From his parents’ house, Petros went right to work. The day guard was leaving at ten in the evening. There was some time left, but Petros wanted to question him on the details of the job. Arium could be seen from far away, raising its columns above the ground, above the sea, above everything. Driving along the roadway in his old Fiat, Petros admired (for the thousandth time) the grandeur of the ancient city that the Romans had erected on the hill. There was a fault line under Arium. When he drove up to the museum parking, it had gotten completely dark.
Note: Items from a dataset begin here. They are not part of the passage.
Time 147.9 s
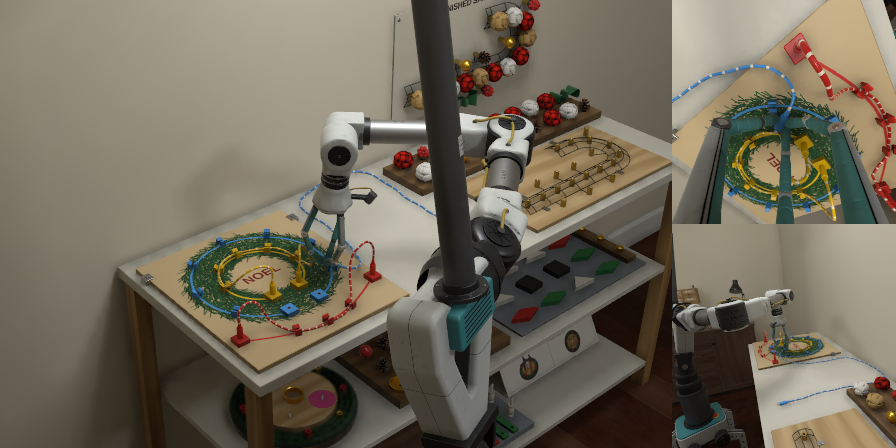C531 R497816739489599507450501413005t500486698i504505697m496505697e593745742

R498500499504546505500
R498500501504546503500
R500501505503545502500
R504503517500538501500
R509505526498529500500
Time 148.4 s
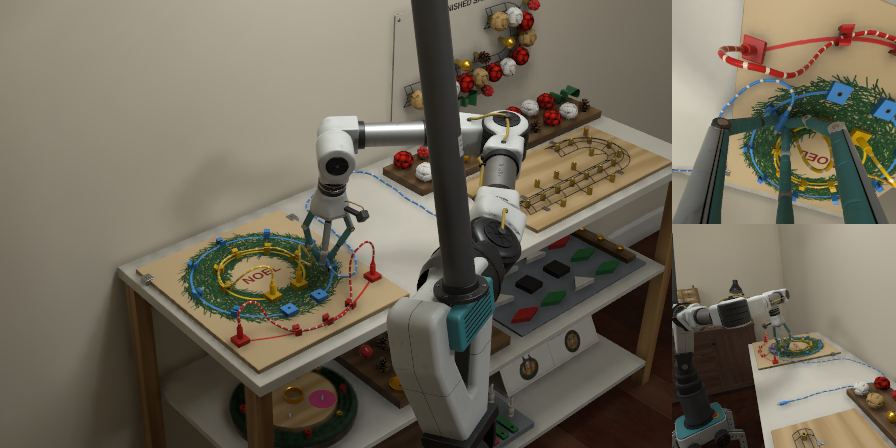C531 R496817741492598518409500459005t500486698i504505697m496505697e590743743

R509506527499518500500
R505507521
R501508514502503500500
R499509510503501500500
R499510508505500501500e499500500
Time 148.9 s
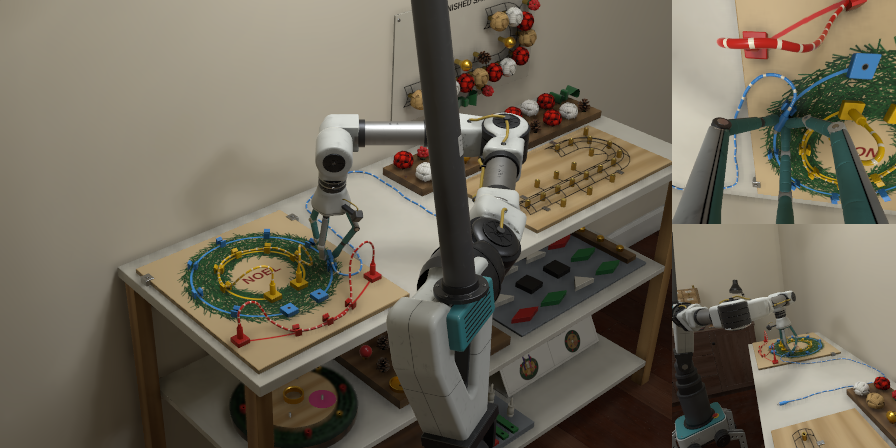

The black of the sky was spangled with glittering stars and cicadas were chirring in the grass. The Mediterranean Sea rustled softly below. Petros deeply breathed in the rich air of the summer Cyprian night, took his bag out of the car and headed for the guard’s house. He had put on the uniform at his parent’s and now, he was walking leisurely, examining his looks with a censorious eye—whether he had crumpled his jacket or mucked his pants. Everything was ‘just the ticket’. The barrier was down, only the side passage remained open, and Petros entered the territory of Arium through it. The day guard was an affable guy named Yanis, almost the same age as Petros. Yanis had known Petros would be the new night guard. Upon shaking hands with Petros, Yanis offered him coffee with loukoumades—sweet Cyprian doughnuts.
Take a seat, Petros, and have some coffee and doughnuts with me.
Thank you, I don’t have a sweet tooth, but I could do with some coffee.
Petros sat down on the chair beside him.